Does neo-Darwinism explain anything? Does it need to? Watch two champions of neo-Darwinism explain why they think biologists should keep the “framework” of the theory even if they can’t use it to explain the observations:
“We’re not here to explain the elephant’s trunk, or the camel’s hump. If such explanations could even be possible,” Brian Charlesworth told me. Instead, he said, evolutionary theory should be universal, focusing on the small number of factors that apply to how every living thing develops. “It’s easy to get hung up on ‘you haven’t explained why a particular system works the way it does’. But we don’t need to know,” Deborah [Charlesworth] told me. It’s not that the exceptions are uninteresting; it’s just that they aren’t all that important.
After sharing views of some EES proponents, Buranyi says this:
To some scientists, though, the battle between traditionalists and extended synthesists is futile. Not only is it impossible to make sense of modern biology, they say, it is unnecessary. Over the past decade the influential biochemist Ford Doolittle has published essays rubbishing the idea that the life sciences need codification. “We don’t need no friggin’ new synthesis. We didn’t even really need the old synthesis,” he told me.
So what is the value of Darwinian theories, whether Neo-Darwinism or EES, if they can’t make sense of biology? Buranyi quotes Michael Lynch, a critic of both, who says, “This blind acceptance […] has led to a lot of sloppy thinking, and is probably the primary reason why evolution is viewed as a soft science by much of society.” Like sausage, perhaps? And yet Lynch focuses on randomness in evolution: the Stuff Happens Law (SHL).

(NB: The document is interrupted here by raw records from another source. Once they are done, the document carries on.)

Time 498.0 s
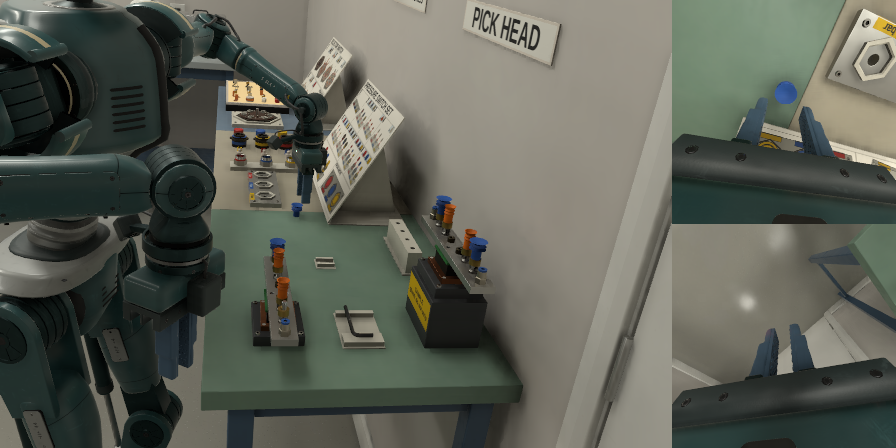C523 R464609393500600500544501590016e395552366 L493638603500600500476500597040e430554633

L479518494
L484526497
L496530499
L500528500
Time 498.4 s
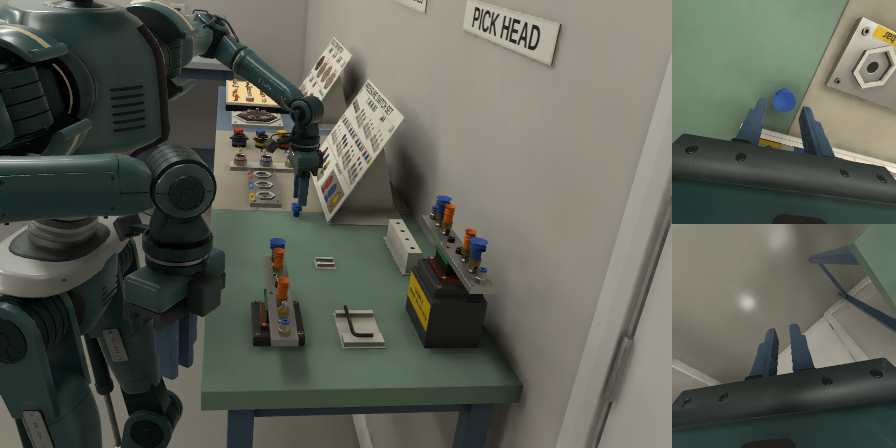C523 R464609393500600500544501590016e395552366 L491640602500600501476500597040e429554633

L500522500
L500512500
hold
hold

Eugene Koonin told Buranyi, “In my view there is no – can be no – single theory of evolution.”
Blind acceptance. Sloppy thinking. Soft science. Those are the ingredients of Darwin Brand Sausage, the only brand served at the lunch counters of all public schools and colleges.
If you read the whole article at The Guardian, watch for how “natural selection” as a phrase served little more than a placeholder for ignorance, a label seeming to confer understanding where there was none. At one time, Buranyi describes natural selection glowingly as a grand narrative that unifies all of biology. But then he will say, “Natural selection seemed to be asleep at the wheel” when it apparently played no role in a trait, or “natural selection was not the all-powerful force that many had assumed it to be.” Of course natural selection is not a force at all. It is an outcome of chance, the SHL. Whatever happens, selection did it.

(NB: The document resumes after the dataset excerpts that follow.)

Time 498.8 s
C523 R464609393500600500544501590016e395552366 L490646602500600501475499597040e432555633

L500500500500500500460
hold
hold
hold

Watch also for “physics envy” among evolutionary biologists: their desire to have a grand narrative (or story/theory) that might unify their field. They got their story, all right, but never a scientific theory that would explain the particulars. Buranyi ends with this cryptic tone of despair: “What’s the point, they might ask. The field works, the work continues.” Does that sound like a commitment to truth wherever the evidence leads? Or does it sound like job security for storytellers?

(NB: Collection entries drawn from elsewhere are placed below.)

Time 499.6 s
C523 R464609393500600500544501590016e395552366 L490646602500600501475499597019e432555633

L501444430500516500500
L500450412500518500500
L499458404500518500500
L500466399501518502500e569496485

I strongly recommend a book by another reporter who knew many of the evolution champions personally and spoke with them: Tom Bethell, author of Darwin’s House of Cards. Resources like these can help Christians comprehend how Satan used a dupe like Darwin to write a masterpiece of deception that took over the world. Once the dupe was discarded, and the house of cards was exposed, the damage had already been done. There would be no repentance, no correction, and no turning back. Satan would have turned millions against their Creator (but see Revelation 14:6-7).